State v. Johnson
112 A.3d 383
Md.2015Background
- Defendant Derrell Johnson was convicted by a jury of felony murder (first‑degree murder), kidnapping, and robbery, among other charges, for the 2009 death of Qonta Waddell.
- The jury’s verdict did not unambiguously identify which predicate felony (kidnapping or robbery) supported the felony murder conviction.
- At sentencing the circuit court imposed life for felony murder, concurrent terms for kidnapping and robbery; the Court of Special Appeals vacated the kidnapping and robbery sentences, holding both merged into the felony murder sentence under the rule of lenity.
- The State sought certiorari asking whether only one or all predicate felonies merge with a felony murder conviction for sentencing purposes.
- The Court of Appeals granted review and addressed whether multiple predicate felonies merge and, if only one merges, which one.
Issues
| Issue | Plaintiff's Argument (State) | Defendant's Argument (Johnson) | Held |
|---|---|---|---|
| Whether multiple predicate felonies merge with a felony murder conviction for sentencing | Only one predicate felony merges; multiple predicate felonies do not all merge | Ambiguity as to which felony was the predicate requires resolving in defendant's favor; both kidnapping and robbery should merge | Only one predicate felony conviction merges with felony murder for sentencing purposes |
| If only one predicate felony merges, which felony should merge when jury did not designate | The predicate felony with the greatest maximum sentence should merge | Agrees this rule should apply if Court rejects his broader merger argument | Absent an unambiguous jury designation, the predicate felony with the greatest maximum sentence merges |
| Applicability of the required evidence test to multiple predicate felonies | Required evidence test yields a single merger because felony murder requires only one predicate felony | The required evidence test and rule of lenity require merger of all ambiguous predicate felonies | Required evidence test results in merger of only one predicate felony with felony murder; additional predicate felonies are redundant |
| Use of the rule of lenity to mandate merger of multiple predicate felonies | Rule of lenity does not create entitlement to merge more than one predicate felony because statute is not ambiguous | Relies on lenity to resolve ambiguity in his favor and merge both predicate felonies | Rule of lenity is a tie‑breaker only; it does not compel merging more than one predicate felony when statute clearly requires only one |
Key Cases Cited
- Brooks v. State, 439 Md. 698 (discussion of merger for sentencing purposes and double jeopardy protection)

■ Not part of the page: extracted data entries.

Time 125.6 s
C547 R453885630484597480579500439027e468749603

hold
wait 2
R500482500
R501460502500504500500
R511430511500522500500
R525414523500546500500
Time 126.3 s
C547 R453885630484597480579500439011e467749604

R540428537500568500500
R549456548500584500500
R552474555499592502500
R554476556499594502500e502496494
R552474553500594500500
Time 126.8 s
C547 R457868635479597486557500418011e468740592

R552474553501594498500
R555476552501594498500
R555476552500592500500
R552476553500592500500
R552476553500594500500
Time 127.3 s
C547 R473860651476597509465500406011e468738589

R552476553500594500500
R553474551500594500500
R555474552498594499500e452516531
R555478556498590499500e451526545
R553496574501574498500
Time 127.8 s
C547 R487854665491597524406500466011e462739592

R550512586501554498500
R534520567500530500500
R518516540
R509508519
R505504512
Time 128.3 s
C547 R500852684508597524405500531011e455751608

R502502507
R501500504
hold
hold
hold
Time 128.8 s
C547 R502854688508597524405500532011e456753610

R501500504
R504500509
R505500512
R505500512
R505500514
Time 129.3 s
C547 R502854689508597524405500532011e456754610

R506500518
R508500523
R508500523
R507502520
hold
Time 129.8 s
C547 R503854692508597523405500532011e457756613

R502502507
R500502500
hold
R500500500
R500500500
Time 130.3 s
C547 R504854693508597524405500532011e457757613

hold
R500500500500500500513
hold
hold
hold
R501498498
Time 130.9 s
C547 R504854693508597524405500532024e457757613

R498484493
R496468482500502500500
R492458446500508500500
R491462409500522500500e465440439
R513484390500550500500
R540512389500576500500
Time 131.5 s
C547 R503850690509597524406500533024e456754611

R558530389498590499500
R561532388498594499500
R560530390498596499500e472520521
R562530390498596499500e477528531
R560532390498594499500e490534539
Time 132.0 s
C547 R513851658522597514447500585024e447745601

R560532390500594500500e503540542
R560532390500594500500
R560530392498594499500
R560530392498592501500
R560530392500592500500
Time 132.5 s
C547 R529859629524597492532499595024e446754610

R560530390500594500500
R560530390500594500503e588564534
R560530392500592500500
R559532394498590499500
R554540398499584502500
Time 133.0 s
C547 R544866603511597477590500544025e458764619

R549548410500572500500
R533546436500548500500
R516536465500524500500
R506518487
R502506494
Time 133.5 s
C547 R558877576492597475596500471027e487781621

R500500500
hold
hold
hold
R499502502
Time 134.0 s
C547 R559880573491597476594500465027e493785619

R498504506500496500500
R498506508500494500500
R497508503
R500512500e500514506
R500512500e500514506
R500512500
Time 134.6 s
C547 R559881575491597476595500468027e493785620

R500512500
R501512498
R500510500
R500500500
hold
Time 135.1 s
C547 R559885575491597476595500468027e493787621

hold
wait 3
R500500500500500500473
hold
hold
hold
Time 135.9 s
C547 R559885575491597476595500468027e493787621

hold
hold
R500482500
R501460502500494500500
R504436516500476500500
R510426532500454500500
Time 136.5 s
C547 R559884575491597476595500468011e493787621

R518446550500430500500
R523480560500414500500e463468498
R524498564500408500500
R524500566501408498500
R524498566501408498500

- Nicolas v. State, 426 Md. 385 (required evidence test explained and applied to merger analysis)
- Newton v. State, 280 Md. 260 (held underlying felony merges with felony murder under required evidence test)
- Ross v. State, 308 Md. 337 (describing felony murder as homicide committed in perpetration of one enumerated felony)
- McGrath v. State, 356 Md. 20 (required evidence test as long‑standing merger rule)
- Fisher v. State, 367 Md. 218 (discussed felony murder and related merger issues)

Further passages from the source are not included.